In the Atlantic, New Jersey parent Walter Fields describes how his African American daughter was denied entry to an advanced freshman math class despite having scores and grades on par with those of white students in the advanced class. Fields and his wife petitioned the principal to allow their daughter to take the higher-level class and are now part of a larger suit against the district.

Black girls, in particular, must often navigate a landscape that reinforces debilitating narratives of black femininity. For example, research shows that larger African American girls are perceived as rowdier and more disruptive than other girls who behave exactly the same way.

“Where did you get the idea...”

On the appointed day, my husband and I arrived for the meeting that the head of school had recommended to find only the head of the middle school in attendance. When we asked why the others weren’t there, he said that they weren’t free and that he wanted to “calm things down.” I took a deep breath, held my tongue, and explained that our daughter was reeling from the reaction of her math teacher and the head of the math department. Our bright, bubbly kid was sad, embarrassed, and doubting her request to be moved up. The middle school administrator proceeded to give us a speech about the history of the school’s math department and then claimed that the school’s actions were for Sarah’s “protection.” We asked him to help restore Sarah’s flagging confidence. He agreed, and a few days later we met in the head of school’s office with Sarah.

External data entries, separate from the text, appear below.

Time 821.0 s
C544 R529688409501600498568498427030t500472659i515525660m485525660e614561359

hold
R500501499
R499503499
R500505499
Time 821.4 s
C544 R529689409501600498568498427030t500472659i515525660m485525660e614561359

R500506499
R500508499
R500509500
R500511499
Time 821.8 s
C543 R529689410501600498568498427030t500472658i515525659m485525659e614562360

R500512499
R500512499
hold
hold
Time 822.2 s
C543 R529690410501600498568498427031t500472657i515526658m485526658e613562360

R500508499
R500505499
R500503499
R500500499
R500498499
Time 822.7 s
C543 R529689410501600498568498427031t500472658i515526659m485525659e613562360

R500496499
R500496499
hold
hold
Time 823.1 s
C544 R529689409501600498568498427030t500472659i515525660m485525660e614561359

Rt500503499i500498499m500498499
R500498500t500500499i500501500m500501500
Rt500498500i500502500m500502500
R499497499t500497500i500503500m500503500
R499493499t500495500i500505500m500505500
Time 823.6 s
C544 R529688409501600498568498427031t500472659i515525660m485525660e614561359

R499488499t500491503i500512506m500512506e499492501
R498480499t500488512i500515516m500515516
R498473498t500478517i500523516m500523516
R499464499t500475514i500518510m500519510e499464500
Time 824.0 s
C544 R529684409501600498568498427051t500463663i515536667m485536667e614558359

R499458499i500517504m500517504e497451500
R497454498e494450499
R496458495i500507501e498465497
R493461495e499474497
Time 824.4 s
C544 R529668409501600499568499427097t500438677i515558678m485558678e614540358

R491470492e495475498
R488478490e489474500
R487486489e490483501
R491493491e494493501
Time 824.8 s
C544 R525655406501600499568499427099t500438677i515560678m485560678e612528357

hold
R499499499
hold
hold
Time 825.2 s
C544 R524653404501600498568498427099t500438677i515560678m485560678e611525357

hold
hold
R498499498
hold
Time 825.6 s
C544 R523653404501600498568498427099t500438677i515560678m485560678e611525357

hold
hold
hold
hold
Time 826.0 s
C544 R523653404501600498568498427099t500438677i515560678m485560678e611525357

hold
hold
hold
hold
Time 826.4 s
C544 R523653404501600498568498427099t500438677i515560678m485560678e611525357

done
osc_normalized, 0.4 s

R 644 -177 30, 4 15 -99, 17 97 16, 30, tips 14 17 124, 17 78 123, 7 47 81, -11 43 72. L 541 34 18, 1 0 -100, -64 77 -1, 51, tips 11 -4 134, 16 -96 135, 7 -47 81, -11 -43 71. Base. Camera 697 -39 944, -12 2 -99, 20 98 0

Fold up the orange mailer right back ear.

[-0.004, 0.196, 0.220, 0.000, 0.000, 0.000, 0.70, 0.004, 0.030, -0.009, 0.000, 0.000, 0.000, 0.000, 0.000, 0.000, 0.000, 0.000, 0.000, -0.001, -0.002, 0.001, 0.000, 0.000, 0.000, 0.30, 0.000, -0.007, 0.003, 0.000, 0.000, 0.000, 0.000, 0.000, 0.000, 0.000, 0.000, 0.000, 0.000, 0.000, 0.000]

The head of the middle school started things off by asking our daughter why she thought she could move up to honors math. When she explained her facility in completing her brother’s work, he looked incredulous. It would be extremely difficult to institute such a change, he told her. “Where did you get the idea that you could move to a more advanced class?” he again asked her.

My heart was breaking, and I knew then that I had to get my daughter out of this school. “There is a magic moment when a youngster begins to gain academic efficacy and to feel that they can accomplish more and be more,” I said. “When our daughter had the audacity to have that moment, you humiliated her and crushed it.”

Our son, John, asked to leave the school as well. His vision of a fair and just society had been compromised, because he knew his sister deserved what he had been given so freely — respect and a chance to excel.

We placed Sarah and John in new schools. I’m keenly aware that most parents don’t have the ability to move schools in the face of bias. Our younger daughter stayed at their old school to finish out the year, but no teacher or administrator ever discussed what had happened with us again. No one made an effort to debrief or share what they had learned from the experience. In fact, when our daughter came back to collect her belongings, the head of school followed her closely, as if she were a criminal.

What needs to be done

If John had been a black girl, would he have been recommended for honors math? If Sarah had been a white boy, would she have been doubted and challenged for pushing herself? We don’t know for sure, but we do know that a seventh-grade black girl was given a glimpse into a society that expects her to sit quietly and not ask for more.

The good news is that when educators view their videotaped interactions with students in the classroom, they are able to see and acknowledge their gender and racial bias, research shows. Schools need to train all of their personnel to recognize and combat their gender- and race-based biases, which are deeply ingrained in all of us.

Walter S. Gilliam, an expert on educators’ implicit biases, offers reason to be hopeful. He reminds us that teachers, who are paid relatively little, stay in the field because they love young children. “Be proactive,” he advises the parents of black children. “Get to know your child’s teachers, director, and staff.”

At their new schools, both my son and my daughter were recommended for advanced math, and both are doing well academically. But every now and then, we see a cloud of self-doubt and fear come over our daughter as she recollects how an entire school felt she wasn’t worthy of honors math.